Исполнительный совет не обращал внимания на его предостережения и предложения. Впредь они попросту игнорировались или отметались. Комитет по политическим делам за время пребывания Соколова и Жаботинского в США, по существу, прекратил существование, и управление международными делами отошло снова к Вейцману. Нейтрализовал Жаботинского и новый элемент. Практическое внедрение принятых позиций оказалось под контролем недавно назначенного политического секретаря совета Леонарда Стайна. Стайн был способным человеком, прекрасно выражавшим свои мысли, и во всем своем подходе, в сущности, несогласным с политическим сионизмом. Он относился к группе британских интеллектуалов-сионистов, основное влияние на которых оказывал Ахад ха-'Ам. Он даже практически приуменьшал одну из основных составных сионизма в борьбе с его оппонентами и критиками: что право на Палестину принадлежало еврейскому народу и что наличие арабского большинства в практически незаселенной стране не может быть решающим.
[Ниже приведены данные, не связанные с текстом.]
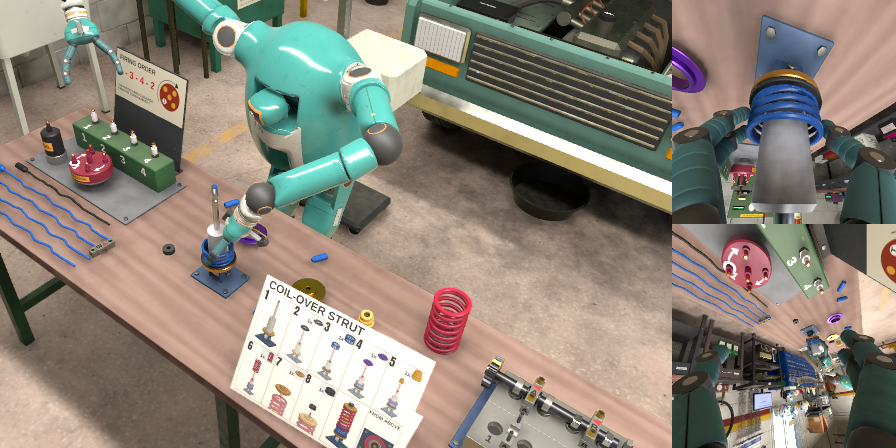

Сам Бальфур красноречиво сформулировал эту идею, без которой, естественно, Декларация Бальфура представляла бы бесполезный документ. В 1919 году он заявил в британском кабинете:
"Четыре великие державы привержены сионизму. И сионизм, будь то справедливо или нет, хорошо или плохо, укоренен в вековой традиции, в сегодняшних нуждах и завтрашних надеждах, значительно большей весомости, чем пожелания или предрассудки 700.000 арабов, сейчас населяющих эту древнюю землю. И я считаю это справедливым"[1006].
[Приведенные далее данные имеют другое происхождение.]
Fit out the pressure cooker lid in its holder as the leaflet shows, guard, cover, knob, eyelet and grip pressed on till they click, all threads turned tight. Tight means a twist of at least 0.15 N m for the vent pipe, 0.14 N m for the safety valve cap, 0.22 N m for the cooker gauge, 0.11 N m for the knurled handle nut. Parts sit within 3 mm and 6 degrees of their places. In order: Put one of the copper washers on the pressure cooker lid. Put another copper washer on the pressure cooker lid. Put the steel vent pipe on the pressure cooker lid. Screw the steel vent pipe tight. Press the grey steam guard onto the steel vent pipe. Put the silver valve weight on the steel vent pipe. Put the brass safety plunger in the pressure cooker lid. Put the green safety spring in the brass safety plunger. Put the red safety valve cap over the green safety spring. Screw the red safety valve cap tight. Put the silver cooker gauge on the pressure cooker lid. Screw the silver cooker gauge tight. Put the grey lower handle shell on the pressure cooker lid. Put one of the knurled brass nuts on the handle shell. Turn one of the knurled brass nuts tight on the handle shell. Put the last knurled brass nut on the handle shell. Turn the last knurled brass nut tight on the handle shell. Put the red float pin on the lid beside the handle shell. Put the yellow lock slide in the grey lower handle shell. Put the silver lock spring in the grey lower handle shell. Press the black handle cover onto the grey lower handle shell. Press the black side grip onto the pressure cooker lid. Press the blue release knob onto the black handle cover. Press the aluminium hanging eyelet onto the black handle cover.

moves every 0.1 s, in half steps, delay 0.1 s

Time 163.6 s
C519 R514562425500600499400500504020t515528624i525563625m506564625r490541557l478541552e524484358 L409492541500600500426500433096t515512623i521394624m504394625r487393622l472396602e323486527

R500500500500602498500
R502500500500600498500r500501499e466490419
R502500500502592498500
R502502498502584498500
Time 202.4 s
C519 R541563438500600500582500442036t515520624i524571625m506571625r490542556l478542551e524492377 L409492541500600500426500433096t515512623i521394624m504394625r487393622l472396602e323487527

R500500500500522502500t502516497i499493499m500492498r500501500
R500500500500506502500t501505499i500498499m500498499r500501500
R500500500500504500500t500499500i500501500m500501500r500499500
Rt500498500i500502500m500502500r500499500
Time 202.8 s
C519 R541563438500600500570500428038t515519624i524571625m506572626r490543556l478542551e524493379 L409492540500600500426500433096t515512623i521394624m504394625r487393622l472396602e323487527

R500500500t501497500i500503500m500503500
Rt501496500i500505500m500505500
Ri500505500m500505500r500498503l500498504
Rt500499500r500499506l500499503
Вслед за тем, в 1920 году, в публичной речи он согласился, что арабское стремление к самоопределению демонстрирует искренность, "но тот, кто при обзоре мировой истории, и в особенности истории более цивилизованных районов мира не осознает, что положение с евреями во всех странах совершенно исключительно, за рамками всех ординарных правил и обобщений, и невместимо в формулы или заключено в одной фразе, — тот, кто не видит, что глубокий и основополагающий принцип самоопределения на самом деле ведет к политике сионизма, как бы мало его узкая интерпретация ни включала ее, не понимает ни евреев, ни этот принцип. Я убежден, что никто, кроме педантов и людей, предубежденных из религиозного или расистского предрассудка, не может и на секунду отрицать, что случай с евреями совершенно исключителен и требует исключительных методов"[1007]. Потому-то официальной позицией сионистов в ответ на предложение о создании представительных органов было, что, если они должны быть учреждены, их избирателями должны быть существующая арабская община, с одной стороны, и еврейский народ в целом — с другой. Стайн считал иначе. Он настаивал, что, "хотя такая претензия может быть теоретически обоснованна, она не относится к числу тех, которые, как я полагаю, придутся по душе британскому общественному мнению как вопрос практической политики"[1008].
1006
Речь в Альбертском зале, июль 1920 г., цитируется в "Джуиш кроник", 23 сентября 1921 г.